Das Unternehmen argumentiert, dass die Öffnung seines Ökosystems zu einem „Kompromiss“ zwischen Wettbewerb und Benutzersicherheit führt, den es nicht eingehen möchte. Europäische Beamte haben diese binäre Formulierung rundweg zurückgewiesen und argumentiert, dass Sicherheit oft als Vorwand zur Aufrechterhaltung der Marktbeherrschung genutzt wird.

Kritiker bezeichnen diese Strategie als „böswillige Compliance“, bei der Apple sich an den Buchstaben des Gesetzes hält und gleichzeitig dessen Geist durch restriktive neue Bedingungen und Gebühren untergräbt. Indem Apple die Debatte als eine Wahl zwischen Privatsphäre und Überwachung darstellt, versucht Apple, die differenzierten Argumente über fairen Wettbewerb und Selbstbevorzugung zu umgehen, die für die neuen Untersuchungen von zentraler Bedeutung sind.

Eine globale Zange: Britische und deutsche Gerichte ziehen die Schraube an

Jenseits der EU-Grenzen beschränkt sich die regulatorische Belagerung nicht auf Brüssel; Apple steht vor erheblichen Niederlagen in wichtigen benachbarten Gerichtsbarkeiten, die das Vorgehen Europas verstärken. Im Vereinigten Königreich hat das Competition Appeal Tribunal (CAT) die Erlaubnis zur Berufung gegen ein Urteil verweigert, wonach die App-Store-Gebühren „überhöht und unfair“ seien.

Die Ablehnung der Berufung setzt das Unternehmen einem potenziellen Schadensersatz in Höhe von 1,2 Milliarden Pfund in einer Sammelklage aus, in der 36 Millionen Verbraucher vertreten sind. Cupertino hat die britischen Regulierungsbehörden zuvor davor gewarnt, sich zu sehr an Brüssel zu orientieren und negative Folgen für die Verbraucher vorherzusagen.

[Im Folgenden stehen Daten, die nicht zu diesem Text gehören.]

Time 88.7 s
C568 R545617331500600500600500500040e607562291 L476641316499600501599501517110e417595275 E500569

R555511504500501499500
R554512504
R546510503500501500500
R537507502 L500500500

Gleichzeitig hat ein deutsches Gericht einen gefährlichen finanziellen Präzedenzfall geschaffen, indem es Google wegen Selbstbevorzugung zur Zahlung einer Geldstrafe von 465 Millionen Euro an den Preisvergleichsdienst Idealo verurteilt hat. Dieses Urteil bestätigt die Theorie, dass Technologiegiganten für spezifische Schäden aufgrund von Kartellrechtsmissbrauch haftbar gemacht werden können und nicht nur für Verwaltungsstrafen.

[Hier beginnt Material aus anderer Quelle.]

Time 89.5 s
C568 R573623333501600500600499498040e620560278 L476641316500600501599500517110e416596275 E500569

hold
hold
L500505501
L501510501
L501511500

Für Apple stellt die Konvergenz dieser Maßnahmen eine systemische Bedrohung dar. Während Regulierungsbehörden in Polen und Deutschland das Werbegeschäft ins Visier nehmen und Gerichte im Vereinigten Königreich und in Deutschland Schadensersatzansprüche wegen Ökosystemmissbrauchs bestätigen, steht das „Walled Garden“-Geschäftsmodell vor seinem bisher umfassendsten Stresstest.